This project is a Streamlit web application that utilizes Google's Generative AI to extract information from invoice images based on user-provided prompts. It demonstrates the use of generative models for understanding and processing invoice data.
- Image Upload: Users can upload invoice images in JPG, PNG, or JPEG format.
- Prompt Input: Users can provide prompts in text format to guide the extraction process.
- Generative AI Integration: Utilizes Google's Generative AI to analyze images and generate responses.
- Multi-Language Support: Capable of providing responses in multiple languages based on the input prompt.
To run this project locally, follow these steps:
-
Clone the repository:
git clone https://github.com/your_username/multilanguage-invoice-extractor.git cd multilanguage-invoice-extractor
-
Set up Python environment (recommended using Anaconda):
conda create --name invoice python=3.8 conda activate invoice
-
Install dependencies:
pip install -r requirements.txt
-
Set up Google API Key:
-
Obtain a Google API Key with access to Generative AI (Gemini).
-
Create a
.env
file in the project root directory. -
Add your API key to the
.env
file:GOOGLE_API_KEY="your_api_key_here"
-
-
Run the Streamlit application:
streamlit run app.py
-
Access the application in your browser at
http://localhost:8501
.
- Upload an invoice image using the file uploader.

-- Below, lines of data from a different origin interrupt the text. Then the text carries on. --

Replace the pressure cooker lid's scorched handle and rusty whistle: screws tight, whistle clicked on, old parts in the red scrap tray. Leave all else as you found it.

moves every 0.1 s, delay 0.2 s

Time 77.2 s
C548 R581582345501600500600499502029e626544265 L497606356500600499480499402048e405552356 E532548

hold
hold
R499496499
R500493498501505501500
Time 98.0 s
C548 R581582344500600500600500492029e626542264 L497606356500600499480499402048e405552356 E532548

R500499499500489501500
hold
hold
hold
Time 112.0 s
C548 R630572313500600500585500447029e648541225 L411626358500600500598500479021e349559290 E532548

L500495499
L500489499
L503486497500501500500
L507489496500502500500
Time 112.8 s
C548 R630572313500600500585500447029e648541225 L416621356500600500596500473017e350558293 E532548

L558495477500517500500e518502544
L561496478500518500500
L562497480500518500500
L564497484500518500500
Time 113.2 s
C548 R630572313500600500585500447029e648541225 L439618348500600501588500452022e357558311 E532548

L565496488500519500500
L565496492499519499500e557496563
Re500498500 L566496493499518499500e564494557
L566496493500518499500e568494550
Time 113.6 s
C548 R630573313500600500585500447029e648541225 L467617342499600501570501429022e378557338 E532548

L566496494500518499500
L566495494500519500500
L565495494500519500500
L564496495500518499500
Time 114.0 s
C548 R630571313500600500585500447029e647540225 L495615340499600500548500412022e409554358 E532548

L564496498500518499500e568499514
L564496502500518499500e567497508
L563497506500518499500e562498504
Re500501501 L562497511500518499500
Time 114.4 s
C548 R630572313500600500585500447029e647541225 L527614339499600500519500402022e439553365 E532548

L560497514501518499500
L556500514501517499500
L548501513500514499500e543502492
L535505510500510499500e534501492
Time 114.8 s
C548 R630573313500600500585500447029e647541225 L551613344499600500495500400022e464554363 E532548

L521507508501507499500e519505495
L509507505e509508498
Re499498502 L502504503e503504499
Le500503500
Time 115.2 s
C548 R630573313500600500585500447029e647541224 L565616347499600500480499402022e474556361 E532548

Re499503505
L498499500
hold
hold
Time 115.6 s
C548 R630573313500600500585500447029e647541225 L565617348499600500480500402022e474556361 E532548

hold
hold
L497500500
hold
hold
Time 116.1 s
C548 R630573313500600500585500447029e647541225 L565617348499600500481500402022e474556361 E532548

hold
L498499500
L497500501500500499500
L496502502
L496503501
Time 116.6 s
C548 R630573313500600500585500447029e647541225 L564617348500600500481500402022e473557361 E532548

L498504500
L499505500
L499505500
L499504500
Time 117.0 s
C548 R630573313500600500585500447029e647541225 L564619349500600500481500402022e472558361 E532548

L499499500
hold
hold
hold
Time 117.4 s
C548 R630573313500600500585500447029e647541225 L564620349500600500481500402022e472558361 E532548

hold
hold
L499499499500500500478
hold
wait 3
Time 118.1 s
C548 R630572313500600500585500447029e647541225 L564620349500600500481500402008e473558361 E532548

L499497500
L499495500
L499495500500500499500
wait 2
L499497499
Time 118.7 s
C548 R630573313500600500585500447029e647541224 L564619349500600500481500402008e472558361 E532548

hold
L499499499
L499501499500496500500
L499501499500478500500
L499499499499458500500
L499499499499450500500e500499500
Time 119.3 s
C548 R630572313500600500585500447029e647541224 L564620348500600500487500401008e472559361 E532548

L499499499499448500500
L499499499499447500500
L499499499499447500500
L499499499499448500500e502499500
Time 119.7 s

- Enter a prompt that describes what information you want from the invoice.
- Click the "Tell me about the invoice" button to generate and display the response.
- The response will be shown below the image, indicating the extracted information.
Here are some example prompts you can use:
You are an expert in understanding invoices.
You are provided with an image of an invoice and a prompt.
Extract the relevant information from the invoice image and generate a response that is relevant to the given prompt.
Contributions are welcome! If you find any issues or have suggestions for improvements, please feel free to open an issue or create a pull request.
This project is licensed under the MIT License - see the LICENSE file for details.